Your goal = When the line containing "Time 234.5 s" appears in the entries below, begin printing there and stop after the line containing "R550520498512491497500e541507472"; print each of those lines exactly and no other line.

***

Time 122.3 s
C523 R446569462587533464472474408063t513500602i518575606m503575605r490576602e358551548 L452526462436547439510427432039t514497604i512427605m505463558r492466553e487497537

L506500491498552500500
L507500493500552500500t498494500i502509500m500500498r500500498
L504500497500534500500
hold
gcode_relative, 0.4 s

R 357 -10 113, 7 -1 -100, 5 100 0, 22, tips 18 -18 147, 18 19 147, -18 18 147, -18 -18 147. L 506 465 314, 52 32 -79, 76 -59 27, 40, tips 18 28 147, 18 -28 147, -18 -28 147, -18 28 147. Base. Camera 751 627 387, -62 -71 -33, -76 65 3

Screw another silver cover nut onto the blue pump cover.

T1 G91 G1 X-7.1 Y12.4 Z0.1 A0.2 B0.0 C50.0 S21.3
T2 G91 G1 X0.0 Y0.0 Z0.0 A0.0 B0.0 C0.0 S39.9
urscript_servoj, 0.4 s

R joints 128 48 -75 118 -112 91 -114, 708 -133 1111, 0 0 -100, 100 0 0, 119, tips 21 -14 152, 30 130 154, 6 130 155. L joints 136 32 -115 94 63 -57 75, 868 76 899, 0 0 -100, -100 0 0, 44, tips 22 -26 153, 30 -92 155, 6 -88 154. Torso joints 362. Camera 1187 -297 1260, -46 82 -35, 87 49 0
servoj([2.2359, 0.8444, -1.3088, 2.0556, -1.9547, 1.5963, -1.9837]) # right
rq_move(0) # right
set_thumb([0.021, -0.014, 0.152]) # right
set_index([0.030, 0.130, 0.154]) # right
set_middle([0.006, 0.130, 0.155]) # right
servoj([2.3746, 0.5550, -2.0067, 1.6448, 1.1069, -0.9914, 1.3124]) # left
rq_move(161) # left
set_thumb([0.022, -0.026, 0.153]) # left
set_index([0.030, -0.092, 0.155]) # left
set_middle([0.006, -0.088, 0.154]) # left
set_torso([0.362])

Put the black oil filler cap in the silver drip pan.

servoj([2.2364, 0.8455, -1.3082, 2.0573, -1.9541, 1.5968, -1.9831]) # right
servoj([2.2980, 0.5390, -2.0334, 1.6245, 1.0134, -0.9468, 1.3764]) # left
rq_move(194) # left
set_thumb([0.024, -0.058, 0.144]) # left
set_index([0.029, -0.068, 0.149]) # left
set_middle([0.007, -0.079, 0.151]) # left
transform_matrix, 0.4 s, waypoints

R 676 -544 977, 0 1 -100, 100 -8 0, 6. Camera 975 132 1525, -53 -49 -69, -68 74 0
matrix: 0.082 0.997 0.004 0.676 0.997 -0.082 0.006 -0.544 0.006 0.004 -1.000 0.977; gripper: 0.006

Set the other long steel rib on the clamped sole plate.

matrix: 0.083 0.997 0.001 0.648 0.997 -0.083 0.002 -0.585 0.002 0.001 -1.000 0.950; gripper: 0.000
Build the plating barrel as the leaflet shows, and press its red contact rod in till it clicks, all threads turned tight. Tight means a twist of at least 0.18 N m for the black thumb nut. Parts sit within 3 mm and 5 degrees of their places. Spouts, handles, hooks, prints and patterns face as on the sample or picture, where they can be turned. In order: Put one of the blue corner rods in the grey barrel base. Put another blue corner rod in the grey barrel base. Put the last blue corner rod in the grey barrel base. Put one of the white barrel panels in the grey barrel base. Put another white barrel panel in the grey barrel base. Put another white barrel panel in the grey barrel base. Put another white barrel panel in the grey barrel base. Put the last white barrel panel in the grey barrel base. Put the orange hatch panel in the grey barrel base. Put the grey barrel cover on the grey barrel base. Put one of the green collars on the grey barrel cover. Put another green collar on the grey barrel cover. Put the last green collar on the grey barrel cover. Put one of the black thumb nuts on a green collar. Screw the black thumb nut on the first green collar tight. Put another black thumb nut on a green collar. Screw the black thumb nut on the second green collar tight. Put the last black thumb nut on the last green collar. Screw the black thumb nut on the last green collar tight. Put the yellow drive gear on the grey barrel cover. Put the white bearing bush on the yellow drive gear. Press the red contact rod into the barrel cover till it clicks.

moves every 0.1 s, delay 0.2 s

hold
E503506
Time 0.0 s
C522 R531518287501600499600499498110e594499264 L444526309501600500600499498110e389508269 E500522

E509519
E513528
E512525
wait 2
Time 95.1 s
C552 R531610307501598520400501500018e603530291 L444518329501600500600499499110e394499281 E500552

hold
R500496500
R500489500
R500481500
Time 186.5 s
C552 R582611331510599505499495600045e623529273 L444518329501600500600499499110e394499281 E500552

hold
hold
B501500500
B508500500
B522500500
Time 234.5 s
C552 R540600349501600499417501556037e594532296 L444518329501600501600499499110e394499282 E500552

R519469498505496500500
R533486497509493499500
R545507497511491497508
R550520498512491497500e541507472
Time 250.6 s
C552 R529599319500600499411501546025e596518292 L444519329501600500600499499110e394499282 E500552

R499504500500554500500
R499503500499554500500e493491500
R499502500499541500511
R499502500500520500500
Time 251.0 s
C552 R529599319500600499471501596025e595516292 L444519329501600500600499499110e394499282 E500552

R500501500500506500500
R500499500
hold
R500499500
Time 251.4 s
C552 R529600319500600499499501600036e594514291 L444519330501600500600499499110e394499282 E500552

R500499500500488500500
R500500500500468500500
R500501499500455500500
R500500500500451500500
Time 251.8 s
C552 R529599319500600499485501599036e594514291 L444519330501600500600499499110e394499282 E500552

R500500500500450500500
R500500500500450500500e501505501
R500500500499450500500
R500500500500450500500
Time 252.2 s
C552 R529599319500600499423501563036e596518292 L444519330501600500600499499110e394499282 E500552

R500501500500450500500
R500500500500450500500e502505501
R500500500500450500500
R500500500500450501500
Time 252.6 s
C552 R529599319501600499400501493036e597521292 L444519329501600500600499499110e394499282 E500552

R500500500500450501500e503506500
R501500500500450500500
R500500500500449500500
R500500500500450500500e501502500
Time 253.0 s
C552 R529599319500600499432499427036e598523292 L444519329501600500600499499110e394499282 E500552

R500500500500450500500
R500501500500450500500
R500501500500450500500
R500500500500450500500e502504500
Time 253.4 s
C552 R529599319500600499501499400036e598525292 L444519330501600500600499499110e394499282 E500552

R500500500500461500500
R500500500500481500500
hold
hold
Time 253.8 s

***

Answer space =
Time 234.5 s
C552 R540600349501600499417501556037e594532296 L444518329501600501600499499110e394499282 E500552

R519469498505496500500
R533486497509493499500
R545507497511491497508
R550520498512491497500e541507472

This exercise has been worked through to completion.